Review is still necessary. The question is what good review looks like when the code wasn't written by a human. Reading git diffs was always a blunt instrument, but we tolerated it because the human who wrote the code had already done the hard cognitive work; the diff was just a record of their thinking. When an AI writes the code, that thinking never happened on the human side. The diff is all there is, and it tells you surprisingly little about whether the system now behaves correctly.

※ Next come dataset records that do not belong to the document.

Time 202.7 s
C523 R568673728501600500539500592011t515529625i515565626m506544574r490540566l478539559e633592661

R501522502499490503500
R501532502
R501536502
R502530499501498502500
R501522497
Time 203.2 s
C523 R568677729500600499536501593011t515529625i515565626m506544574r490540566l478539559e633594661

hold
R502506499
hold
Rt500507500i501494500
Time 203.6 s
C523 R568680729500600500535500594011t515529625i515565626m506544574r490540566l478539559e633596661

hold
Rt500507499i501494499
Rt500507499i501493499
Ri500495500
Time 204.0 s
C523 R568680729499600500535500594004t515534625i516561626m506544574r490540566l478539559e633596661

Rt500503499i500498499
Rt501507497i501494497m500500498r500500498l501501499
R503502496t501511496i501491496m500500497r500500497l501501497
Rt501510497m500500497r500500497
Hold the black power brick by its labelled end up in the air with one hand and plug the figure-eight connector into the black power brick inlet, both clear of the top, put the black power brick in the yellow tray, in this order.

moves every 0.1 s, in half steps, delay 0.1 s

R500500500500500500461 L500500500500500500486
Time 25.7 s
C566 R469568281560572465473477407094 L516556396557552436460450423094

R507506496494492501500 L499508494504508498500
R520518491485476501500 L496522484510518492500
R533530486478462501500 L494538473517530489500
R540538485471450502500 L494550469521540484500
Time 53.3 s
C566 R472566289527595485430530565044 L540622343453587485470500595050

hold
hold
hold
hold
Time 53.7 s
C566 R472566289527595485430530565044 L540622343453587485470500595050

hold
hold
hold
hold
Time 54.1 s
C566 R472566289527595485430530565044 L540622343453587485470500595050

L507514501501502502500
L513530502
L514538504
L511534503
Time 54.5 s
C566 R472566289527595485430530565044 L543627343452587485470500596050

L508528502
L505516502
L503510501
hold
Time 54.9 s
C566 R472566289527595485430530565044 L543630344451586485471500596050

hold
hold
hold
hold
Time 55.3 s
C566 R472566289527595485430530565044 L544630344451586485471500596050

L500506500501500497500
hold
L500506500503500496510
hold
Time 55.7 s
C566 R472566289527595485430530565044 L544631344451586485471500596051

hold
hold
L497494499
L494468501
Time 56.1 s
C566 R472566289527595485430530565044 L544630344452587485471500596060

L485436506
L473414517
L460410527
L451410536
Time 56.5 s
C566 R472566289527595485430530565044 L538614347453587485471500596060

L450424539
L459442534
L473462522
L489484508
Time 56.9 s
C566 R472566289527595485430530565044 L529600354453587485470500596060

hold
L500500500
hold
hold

diff + const r = await db.query(`SELECT * FROM orders o LEFT JOIN users u ON + u.id = o.user_id LEFT JOIN products p ON p.id = o.product_id WHERE + o.status NOT IN ('cancelled','refunded') AND (u.flags & 0x4) = 0 + AND p.region = $1 GROUP BY o.id, u.id HAVING sum(o.qty * p.price) + > $2 ORDER BY o.created_at DESC`, [ctx.region, threshold]) + if (r.rows.length) await notify(r.rows.map(x => transform(x, opts)))

LGTM

Engineers don't think in text files. We build mental models of flows, of state, of how components talk to each other. Maybe the right review primitive isn't a diff at all. Sequence diagrams, visual system maps, behaviour traces -- tools that show you what the system does rather than what the code says. This feels like an open problem the industry hasn't seriously tackled yet, and I suspect whoever cracks it will matter more to the future of AI-assisted engineering than whatever coding agent is flavour of the month.

Left of dev

So, if the AI has freed up time, what's it freed for? I think, given the cognitive burden, perhaps churning out more stories per day is not the right approach. How about the engineers focus on making stories valuable in the first place. The stuff that happens "left of dev". Sitting with users and watching them use your product, taking part in research, spending more time with stakeholders and so on.

Perhaps the real unlock of AI isn't this "10x" thing, it's that engineers finally have time to deeply understand what they're building, and why. That may result in some real productivity gains, more valuable stories gained from deeper insights; and it helps the people working on these systems feel more comfortable with the accountability on their shoulders.